Drivers of nitrogen and phosphorus dynamics in a groundwater-fed urban catchment revealed by high-frequency monitoring

Abstract

Abstract. Eutrophication of water bodies has been a problem causing severe degradation of water quality in cities. To gain mechanistic understanding of the temporal dynamics of nitrogen and phosphorus in a groundwater fed low-lying urban polder, we applied high frequency monitoring in Geuzenveld, a polder in the city of Amsterdam. The high frequency monitoring equipment was installed at the pumping station where water leaves the polder. From 2016 March to 2017 June, total phosphorus (TP), ammonium (NH4), turbidity, electrical conductivity (EC), and water temperature were measured at intervals smaller than 20 minutes. This paper discusses the results at three time scales: annual scale, rain event scale, and single pumping event scale. Mixing of upwelling groundwater and runoff was the dominant hydrological process and governed the temporal pattern of the EC, while N and P fluxes from the polder were also significantly regulated by primary production and iron transformations. The mixing of groundwater and runoff water governed water quality through variation of the intensity and duration of the events.
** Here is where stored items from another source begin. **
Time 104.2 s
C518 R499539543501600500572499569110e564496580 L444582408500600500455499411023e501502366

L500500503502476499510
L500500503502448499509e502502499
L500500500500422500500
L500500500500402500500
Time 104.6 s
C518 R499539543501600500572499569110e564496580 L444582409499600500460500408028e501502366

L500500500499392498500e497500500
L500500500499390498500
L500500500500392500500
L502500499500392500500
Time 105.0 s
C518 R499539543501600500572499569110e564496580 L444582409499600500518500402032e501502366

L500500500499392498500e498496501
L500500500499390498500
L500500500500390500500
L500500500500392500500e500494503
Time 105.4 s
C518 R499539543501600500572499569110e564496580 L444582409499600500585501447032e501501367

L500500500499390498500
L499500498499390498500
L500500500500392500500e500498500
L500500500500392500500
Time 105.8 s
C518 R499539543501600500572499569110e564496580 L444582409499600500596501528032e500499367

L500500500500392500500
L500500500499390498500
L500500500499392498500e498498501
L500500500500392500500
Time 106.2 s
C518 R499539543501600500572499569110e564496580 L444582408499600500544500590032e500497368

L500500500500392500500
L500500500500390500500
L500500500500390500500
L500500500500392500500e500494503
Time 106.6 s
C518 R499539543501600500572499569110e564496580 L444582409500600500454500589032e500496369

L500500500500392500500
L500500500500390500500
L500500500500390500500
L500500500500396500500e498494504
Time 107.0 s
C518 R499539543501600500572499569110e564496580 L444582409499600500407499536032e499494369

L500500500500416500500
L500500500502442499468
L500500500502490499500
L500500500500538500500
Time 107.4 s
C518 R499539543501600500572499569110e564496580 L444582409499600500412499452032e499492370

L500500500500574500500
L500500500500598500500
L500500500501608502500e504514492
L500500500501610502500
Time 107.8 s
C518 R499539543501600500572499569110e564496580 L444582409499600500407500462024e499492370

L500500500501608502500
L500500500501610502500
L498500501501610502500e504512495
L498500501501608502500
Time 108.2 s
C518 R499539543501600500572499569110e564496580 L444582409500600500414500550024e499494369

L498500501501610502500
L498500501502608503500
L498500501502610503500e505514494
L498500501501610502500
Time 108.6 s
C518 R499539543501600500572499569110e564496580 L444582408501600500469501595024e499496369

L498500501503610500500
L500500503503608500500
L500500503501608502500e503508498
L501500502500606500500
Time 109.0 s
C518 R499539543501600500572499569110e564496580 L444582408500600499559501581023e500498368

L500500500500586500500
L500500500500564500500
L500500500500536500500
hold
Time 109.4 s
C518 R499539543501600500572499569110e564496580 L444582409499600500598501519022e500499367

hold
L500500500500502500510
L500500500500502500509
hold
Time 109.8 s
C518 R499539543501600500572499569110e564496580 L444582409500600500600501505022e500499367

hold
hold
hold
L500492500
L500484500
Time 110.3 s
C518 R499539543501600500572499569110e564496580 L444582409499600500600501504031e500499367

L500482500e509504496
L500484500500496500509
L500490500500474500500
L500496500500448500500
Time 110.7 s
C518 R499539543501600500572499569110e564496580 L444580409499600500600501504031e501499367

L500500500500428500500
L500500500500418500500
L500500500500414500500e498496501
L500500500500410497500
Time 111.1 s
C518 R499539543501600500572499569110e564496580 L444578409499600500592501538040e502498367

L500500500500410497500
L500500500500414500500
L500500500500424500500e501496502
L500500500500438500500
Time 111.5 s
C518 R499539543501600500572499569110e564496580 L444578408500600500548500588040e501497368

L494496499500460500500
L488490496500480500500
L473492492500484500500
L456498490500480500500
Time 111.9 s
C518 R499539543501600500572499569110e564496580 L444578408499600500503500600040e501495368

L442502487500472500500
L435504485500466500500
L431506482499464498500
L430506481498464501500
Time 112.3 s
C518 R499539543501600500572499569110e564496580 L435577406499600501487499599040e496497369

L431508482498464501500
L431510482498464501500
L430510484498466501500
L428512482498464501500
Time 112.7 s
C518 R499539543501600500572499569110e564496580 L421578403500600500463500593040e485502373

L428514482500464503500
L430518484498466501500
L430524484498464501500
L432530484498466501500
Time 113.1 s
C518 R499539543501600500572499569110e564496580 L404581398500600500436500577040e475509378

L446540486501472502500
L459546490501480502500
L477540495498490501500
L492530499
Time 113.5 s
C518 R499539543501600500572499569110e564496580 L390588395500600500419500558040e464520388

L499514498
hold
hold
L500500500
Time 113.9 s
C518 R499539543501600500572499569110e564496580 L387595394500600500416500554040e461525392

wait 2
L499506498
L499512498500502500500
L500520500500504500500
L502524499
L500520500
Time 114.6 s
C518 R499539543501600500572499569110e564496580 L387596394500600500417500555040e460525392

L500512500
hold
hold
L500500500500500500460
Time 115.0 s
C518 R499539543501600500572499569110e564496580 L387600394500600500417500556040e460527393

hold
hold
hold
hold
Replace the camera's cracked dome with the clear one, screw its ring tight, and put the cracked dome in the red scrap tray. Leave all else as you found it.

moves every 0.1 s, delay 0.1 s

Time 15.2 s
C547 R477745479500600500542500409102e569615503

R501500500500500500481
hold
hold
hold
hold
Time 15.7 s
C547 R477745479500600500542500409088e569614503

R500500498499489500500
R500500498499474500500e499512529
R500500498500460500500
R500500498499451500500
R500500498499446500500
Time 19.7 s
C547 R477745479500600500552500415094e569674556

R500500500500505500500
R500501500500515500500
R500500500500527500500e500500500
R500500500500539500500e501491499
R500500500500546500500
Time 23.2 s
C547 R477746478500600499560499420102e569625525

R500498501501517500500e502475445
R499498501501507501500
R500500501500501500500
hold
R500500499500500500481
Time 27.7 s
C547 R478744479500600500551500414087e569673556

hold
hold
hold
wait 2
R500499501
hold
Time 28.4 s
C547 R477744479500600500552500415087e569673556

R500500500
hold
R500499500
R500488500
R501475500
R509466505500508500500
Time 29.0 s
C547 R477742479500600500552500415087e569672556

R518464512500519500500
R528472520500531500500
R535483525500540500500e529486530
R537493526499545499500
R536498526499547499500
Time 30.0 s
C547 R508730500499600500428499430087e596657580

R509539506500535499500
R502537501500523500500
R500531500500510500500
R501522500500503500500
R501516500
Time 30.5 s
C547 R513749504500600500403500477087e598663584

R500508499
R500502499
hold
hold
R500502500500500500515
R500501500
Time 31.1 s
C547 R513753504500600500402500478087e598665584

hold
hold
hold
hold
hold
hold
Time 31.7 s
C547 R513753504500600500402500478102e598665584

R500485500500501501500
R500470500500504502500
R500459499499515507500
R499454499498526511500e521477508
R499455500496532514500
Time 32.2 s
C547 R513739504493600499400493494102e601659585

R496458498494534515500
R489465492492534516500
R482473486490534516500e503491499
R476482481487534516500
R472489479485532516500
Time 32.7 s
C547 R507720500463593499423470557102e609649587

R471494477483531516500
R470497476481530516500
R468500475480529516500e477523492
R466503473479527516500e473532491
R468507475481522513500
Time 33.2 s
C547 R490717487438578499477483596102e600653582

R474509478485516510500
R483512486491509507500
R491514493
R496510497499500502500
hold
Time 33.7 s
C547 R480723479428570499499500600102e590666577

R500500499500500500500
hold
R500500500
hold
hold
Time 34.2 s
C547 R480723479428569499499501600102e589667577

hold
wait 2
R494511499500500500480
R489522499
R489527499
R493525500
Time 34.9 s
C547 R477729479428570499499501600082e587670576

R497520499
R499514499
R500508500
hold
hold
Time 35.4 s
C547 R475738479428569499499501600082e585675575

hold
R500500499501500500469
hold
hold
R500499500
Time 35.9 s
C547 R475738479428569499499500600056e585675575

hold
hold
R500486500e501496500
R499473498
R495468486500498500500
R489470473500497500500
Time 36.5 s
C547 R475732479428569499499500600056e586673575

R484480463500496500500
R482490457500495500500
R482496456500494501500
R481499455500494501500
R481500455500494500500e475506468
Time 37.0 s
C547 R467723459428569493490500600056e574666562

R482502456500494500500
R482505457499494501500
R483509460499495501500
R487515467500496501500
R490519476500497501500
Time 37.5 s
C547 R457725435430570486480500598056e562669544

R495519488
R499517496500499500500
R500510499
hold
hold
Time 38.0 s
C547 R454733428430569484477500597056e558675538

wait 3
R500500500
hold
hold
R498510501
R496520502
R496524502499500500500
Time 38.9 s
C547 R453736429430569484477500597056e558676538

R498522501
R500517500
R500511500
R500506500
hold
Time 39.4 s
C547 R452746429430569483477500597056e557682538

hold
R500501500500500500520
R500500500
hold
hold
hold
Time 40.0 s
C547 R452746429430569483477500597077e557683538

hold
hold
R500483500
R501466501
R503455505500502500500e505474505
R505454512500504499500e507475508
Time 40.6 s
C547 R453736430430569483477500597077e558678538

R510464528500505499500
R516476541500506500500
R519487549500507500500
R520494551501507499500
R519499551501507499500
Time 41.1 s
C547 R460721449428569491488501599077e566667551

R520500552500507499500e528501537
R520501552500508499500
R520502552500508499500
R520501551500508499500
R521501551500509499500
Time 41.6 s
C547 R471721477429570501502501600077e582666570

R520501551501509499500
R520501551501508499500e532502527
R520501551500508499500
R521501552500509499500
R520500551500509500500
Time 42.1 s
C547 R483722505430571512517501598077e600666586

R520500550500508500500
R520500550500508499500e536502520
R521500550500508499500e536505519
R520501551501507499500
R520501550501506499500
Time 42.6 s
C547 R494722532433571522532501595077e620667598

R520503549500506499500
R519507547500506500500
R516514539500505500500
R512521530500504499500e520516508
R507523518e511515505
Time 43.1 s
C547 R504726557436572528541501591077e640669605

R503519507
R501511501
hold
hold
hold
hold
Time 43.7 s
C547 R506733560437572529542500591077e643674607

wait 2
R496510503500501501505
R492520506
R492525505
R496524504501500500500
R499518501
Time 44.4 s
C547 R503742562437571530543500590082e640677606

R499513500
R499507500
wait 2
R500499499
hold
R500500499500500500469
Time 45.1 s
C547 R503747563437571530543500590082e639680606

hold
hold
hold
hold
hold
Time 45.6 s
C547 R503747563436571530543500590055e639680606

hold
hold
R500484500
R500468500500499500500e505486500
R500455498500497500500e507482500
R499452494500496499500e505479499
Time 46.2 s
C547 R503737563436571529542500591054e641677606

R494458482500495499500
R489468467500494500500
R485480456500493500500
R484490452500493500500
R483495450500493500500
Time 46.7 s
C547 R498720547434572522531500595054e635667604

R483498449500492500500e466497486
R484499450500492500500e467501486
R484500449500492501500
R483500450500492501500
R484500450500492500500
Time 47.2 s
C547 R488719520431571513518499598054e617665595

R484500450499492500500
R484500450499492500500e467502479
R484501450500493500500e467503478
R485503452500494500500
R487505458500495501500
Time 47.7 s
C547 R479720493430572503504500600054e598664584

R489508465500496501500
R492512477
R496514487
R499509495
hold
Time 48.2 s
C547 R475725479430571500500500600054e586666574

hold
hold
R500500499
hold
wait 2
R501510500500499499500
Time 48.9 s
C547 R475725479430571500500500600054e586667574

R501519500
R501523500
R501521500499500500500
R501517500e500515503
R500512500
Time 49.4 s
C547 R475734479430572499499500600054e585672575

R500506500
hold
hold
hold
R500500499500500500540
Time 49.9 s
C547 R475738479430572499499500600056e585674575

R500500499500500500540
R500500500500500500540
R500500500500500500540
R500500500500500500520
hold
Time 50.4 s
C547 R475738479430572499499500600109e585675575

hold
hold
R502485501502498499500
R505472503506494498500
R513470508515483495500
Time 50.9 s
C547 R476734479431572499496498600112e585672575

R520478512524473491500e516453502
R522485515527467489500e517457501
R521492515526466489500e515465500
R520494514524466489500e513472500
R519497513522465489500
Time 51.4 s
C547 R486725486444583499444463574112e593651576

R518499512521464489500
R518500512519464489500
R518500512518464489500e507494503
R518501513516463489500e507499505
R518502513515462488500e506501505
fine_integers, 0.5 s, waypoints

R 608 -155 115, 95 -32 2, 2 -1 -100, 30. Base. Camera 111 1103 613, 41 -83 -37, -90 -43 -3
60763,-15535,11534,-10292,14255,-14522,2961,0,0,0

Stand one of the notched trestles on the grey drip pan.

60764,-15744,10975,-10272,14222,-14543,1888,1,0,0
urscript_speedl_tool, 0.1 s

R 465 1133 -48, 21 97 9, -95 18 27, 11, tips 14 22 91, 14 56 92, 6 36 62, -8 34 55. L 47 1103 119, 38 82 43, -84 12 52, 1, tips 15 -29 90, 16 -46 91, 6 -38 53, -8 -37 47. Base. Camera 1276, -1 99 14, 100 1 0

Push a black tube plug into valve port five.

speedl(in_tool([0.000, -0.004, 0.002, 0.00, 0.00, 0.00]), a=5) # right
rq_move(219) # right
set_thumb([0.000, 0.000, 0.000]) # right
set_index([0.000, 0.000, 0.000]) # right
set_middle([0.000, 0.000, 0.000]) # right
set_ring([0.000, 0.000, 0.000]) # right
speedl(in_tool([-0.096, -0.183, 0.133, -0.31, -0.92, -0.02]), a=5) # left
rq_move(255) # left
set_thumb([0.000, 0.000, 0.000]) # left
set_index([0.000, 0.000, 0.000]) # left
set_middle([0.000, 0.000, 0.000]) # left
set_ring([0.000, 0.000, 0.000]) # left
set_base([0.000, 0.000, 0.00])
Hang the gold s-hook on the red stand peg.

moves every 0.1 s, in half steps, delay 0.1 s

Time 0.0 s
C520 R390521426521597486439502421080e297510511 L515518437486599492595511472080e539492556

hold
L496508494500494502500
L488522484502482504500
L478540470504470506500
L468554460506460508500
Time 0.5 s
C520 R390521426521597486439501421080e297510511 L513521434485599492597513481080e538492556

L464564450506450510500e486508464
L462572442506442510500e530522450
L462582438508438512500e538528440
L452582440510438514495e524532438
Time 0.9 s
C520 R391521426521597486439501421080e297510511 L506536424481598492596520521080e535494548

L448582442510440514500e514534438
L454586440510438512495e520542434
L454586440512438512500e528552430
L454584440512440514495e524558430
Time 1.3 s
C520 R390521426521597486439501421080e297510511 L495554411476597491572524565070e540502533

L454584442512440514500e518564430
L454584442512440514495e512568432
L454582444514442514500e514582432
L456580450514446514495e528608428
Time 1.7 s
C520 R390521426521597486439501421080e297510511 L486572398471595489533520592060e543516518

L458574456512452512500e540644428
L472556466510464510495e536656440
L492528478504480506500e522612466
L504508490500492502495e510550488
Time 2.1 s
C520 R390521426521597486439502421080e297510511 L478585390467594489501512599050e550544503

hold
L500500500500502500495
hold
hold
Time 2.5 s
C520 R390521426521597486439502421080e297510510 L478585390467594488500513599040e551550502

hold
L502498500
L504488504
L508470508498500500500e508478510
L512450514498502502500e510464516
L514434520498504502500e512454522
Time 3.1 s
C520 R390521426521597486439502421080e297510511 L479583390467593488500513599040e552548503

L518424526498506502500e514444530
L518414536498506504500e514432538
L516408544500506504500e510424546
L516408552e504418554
For NH4, the dominant form of N in surface water originating from groundwater seepage, we observed low concentrations during the algae growing season, while concentrations were governed by mixing of groundwater and precipitation inputs in the late autumn and winter. The depletion of dissolved NH4 in spring suggests uptake by primary producers, consistent with high chlorophyll-a, O2, and suspended solids during this period. Total P and turbidity were high during winter, due to the release of reduced iron and P from anoxic sediment to the water column. Rapid Fe2+ oxidation in the water column is the major cause of turbidity. In the other seasons, P is retained in the sediment by iron oxides. Nitrogen is exported from the polder to the downstream water bodies throughout the whole year, mostly in the form of NH4, but as organic N in spring. P leaves the polder mainly during winter, primarily associated with Fe(OH)3 colloids and as dissolved P. Based on this new understanding of the dynamics of N and P in this low lying urban catchment, it is possible to formulate management strategies that can effectively control and reduce eutrophication situation in urban polders and receiving downstream waters.